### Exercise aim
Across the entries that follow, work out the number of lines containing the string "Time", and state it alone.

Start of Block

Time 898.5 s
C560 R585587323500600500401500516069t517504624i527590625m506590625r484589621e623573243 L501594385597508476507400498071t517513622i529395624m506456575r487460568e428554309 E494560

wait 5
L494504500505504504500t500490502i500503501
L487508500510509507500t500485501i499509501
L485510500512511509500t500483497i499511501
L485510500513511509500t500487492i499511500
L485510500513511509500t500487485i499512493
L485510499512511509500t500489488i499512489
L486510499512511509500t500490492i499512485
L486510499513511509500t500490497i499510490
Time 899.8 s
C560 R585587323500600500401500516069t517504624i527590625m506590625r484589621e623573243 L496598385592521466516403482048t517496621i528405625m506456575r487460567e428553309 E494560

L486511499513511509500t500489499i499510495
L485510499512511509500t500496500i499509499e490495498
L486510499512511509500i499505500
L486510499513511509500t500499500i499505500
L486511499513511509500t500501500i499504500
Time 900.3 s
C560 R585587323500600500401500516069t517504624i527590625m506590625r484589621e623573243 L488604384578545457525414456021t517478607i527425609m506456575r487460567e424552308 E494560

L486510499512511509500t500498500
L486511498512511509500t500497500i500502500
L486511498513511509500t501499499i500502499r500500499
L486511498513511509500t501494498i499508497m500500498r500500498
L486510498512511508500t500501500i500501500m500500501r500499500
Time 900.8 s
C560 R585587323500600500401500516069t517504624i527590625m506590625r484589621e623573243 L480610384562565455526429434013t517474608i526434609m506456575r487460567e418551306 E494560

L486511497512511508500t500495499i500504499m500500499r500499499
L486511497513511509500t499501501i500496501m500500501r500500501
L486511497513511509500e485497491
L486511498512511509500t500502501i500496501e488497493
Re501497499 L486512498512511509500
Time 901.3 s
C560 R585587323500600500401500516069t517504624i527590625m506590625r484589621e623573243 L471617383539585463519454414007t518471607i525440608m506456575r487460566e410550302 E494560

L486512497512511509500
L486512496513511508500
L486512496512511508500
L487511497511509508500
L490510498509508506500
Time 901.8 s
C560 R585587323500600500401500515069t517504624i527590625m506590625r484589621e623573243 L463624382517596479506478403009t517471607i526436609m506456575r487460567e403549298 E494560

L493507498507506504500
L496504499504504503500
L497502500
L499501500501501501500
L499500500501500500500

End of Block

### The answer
6